Lang Analyzer

A set of analyzers aimed at analyzing specific language text. The following types are supported: arabic, armenian, basque, bulgarian, brazilian, catalan, chinese, cjk,, czech, danish, dutch, english, finnish, french, galician, german, greek**, persian, hindi, hungarian, indonesian, italian, norwegian, portuguese, romanian, russian**, spanish, swedish, turkish, thai.

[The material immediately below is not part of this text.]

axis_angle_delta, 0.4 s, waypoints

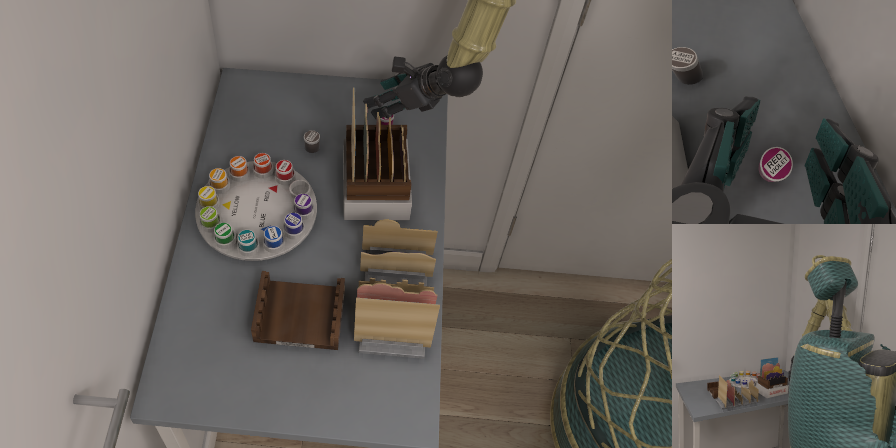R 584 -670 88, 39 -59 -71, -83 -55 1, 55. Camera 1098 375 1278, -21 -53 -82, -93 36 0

All analyzers support setting custom stopwords either internally in the config, or by using an external stopwords file by setting stopwords_path.

Arabic Analyzer

The arabic analyzer is built on top of arabic_letter tokenizer, and lowercase, stop, arabic_normalizer and arabic_stem filters.

Brazilian Analyzer

The brazilian analyzer is built on top of standard tokenizer, and lowercase, standard, stop, and brazilian_stem filters.

Chinese Analyzer

The chinese analyzer is built on top of chinese tokenizer and chinese filter.

Cjk Analyzer

The cjk analyzer is built on top of cjk tokenizer and stop filter.

Czech Analyzer

The czech analyzer is built on top of standard tokenizer, and standard, lowercase, stop and czech_stem filters. It comes with default stopwords but they can be set.

Dutch Analyzer

The dutch analyzer is built on top of standard tokenizer, and standard, stop and dutch_stem filters.

French Analyzer

p .The french analyzer is built on top of standard tokenizer, and standard, stop, french_stem and lowercase filters.

German Analyzer

The german analyzer is built on top of standard tokenizer, and standard, lowercase, stop, german_stem filters.

Greek Analyzer

The greek analyzer is built on top of standard tokenizer, and greek_lowercase, stop filters.

Persian Analyzer

The persian analyzer is built on top of arabic_letter tokenizer and lowercase, arabic_normalization, persian_normalization and stop filters.

Russian Analyzer

The russian analyzer is built on top of russian_letter tokenizer and lowercase, stop and russian_stem filters. It comes with default stopwords but they can be set.

Thai Analyzer

The thai analyzer is built on top of standard tokenizer, and standard, thai_word, stop filters.